University of California

Fruit Physiological Disorders

Apple: Scald



Scald. Apple, Granny Smith
Scald. Apple, Granny Smith
Storage scald has been a serious concern for apple growers for as long as apples have been stored and marketed commercially. Susceptibility to this storage disorder varies with the variety of apple, environment and cultural practices. Granny Smith, Rome Beauty, Delicious, Winesap and Yellow Newtown are very susceptible, Gala and Fuji are moderately susceptible. Incidence and severity of storage scald is favored by hot, dry weather before harvest, immature fruit at harvest, high nitrogen and low calcium concentrations in the fruit, and inadequate ventilation in storage rooms or in packages.
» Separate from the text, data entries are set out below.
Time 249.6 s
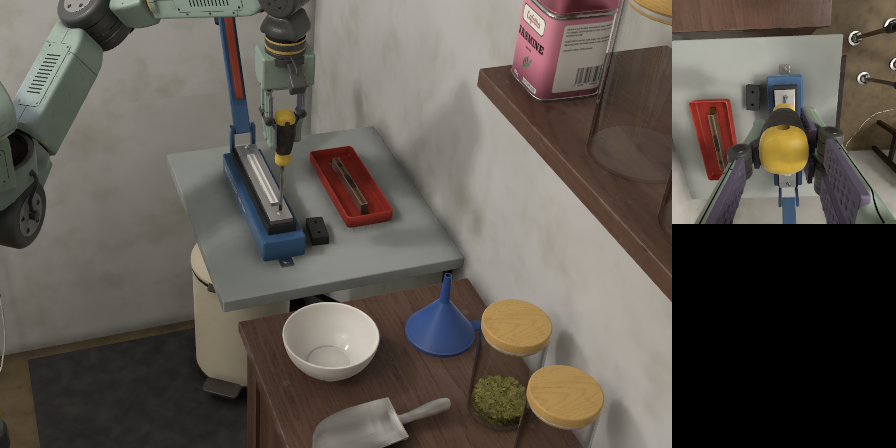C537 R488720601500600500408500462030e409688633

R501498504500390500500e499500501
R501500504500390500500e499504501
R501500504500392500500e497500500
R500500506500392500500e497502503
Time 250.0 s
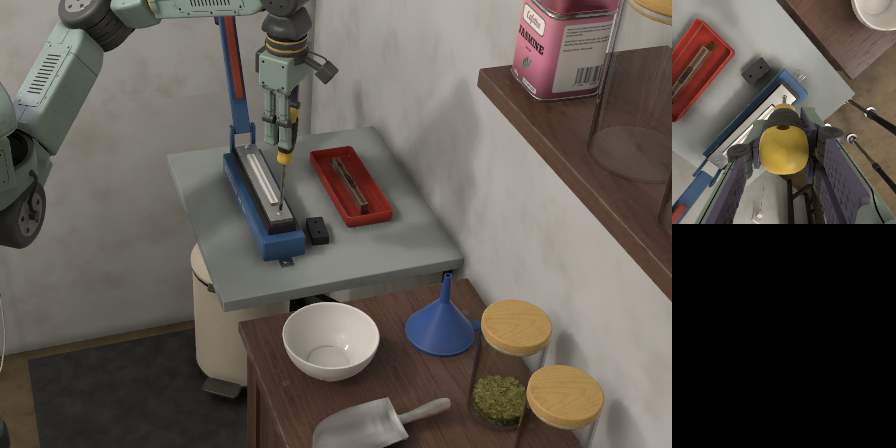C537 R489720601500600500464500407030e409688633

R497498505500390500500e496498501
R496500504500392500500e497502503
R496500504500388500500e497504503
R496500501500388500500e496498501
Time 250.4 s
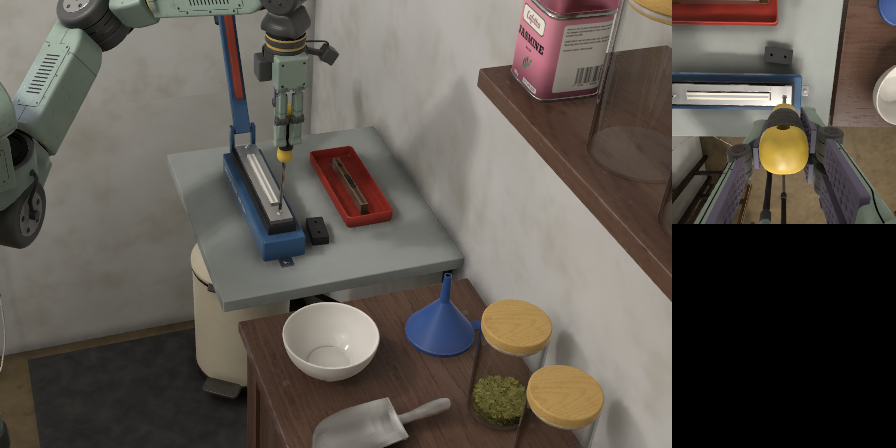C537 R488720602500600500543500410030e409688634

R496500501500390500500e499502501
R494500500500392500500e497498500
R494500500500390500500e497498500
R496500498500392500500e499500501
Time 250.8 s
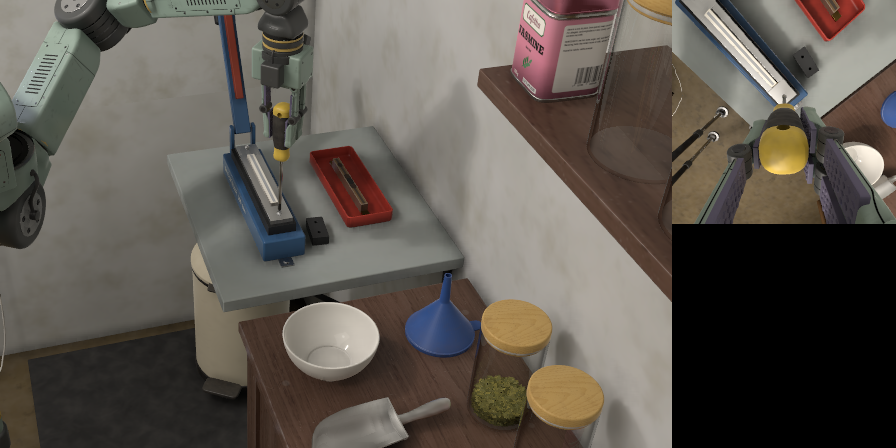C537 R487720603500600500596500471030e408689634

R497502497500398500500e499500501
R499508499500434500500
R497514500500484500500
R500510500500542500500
Irregular brown patches of dead skin which can become rough when severe, developing within 3 to 7 days upon warming of the fruit following cold storage. The warm temperatures do not cause the scald but allow symptoms to develop from previous injury which occurred during cold storage. Symptoms may be visible in cold storage when injury is severe. In this case, the symptoms intensify upon warming the fruit. Scald is usually not evident until after 3 months of storage. Storage scald can involve only the skin or extend 6 mm (¼-inch) into the flesh depending on the variety. Scald can be more severe on the greener side of the fruit.
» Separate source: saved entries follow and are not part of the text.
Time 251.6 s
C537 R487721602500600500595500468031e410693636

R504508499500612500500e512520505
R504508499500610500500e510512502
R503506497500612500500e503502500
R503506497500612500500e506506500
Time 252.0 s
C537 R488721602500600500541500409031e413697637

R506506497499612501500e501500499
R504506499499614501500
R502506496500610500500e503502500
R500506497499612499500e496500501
There continues to be much debate about the cause of storage scald in apples, but most agree that storage scald is a type of chilling injury. The general theory is that alpha-farnesene, a naturally occurring volatile terpene in the apple fruit, is oxidized to a variety of products (conjugated trienes). These oxidation products result in injury to the cell membranes which eventually result in cell death in the outermost cell layers of the fruit. Ethylene promotes the formation of alpha-farnesene and oxygen is required to oxidize alpha-farnesene to conjugated trienes. Both ethylene scrubbing and low-oxygen storage reduce the incidence of storage scald. The reasons for variability in susceptibility to storage scald among apple varieties is not known; however, the concentration of naturally occurring antioxidants in the apple skin has been investigated. These differences between apple varieties may hold the key to the cause of storage scald.
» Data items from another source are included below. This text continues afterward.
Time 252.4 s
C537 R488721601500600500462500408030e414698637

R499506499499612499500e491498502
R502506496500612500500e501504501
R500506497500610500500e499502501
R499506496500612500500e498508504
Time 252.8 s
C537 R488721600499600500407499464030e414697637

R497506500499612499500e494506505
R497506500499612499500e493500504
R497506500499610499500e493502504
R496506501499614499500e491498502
For many years, proper harvest maturity, ventilation in cold storage and 15% mineral oil wraps were the only methods available for scald control and control was incomplete. Mineral oil wraps were shown to absorb the volatile alpha-farnesene and ventilation also prevented accumulation of alpha-farnesene in the storage room air. Today, the most common method used to control scald is application of an antioxidant immediately after harvest. Diphenylamine (DPA) is commonly used. Ethoxyquin is also effective for some varieties, but can cause damage to some apple varieties (check labels for recommendations). Antioxidants should be applied within one week of harvest for maximum control. Wait 16 hours after DPA application before cooling of fruit (unless bitter pit is of great concern as cooling delays can increase bitter pit incidence). Low oxygen controlled atmosphere storage can provide a non-chemical control method in some cases. Oxygen concentrations between 0.5 and 1.0% can significantly delay the development of scald, perhaps up to 10 months. Fruit tolerance to such low oxygen levels as well as their effectiveness for scald control must be tested prior to use.

Ingle, M. and M. C. D'Souza. 1989. Physiology and control of superficial scald of apples: a review. Hort Science 24:28-31.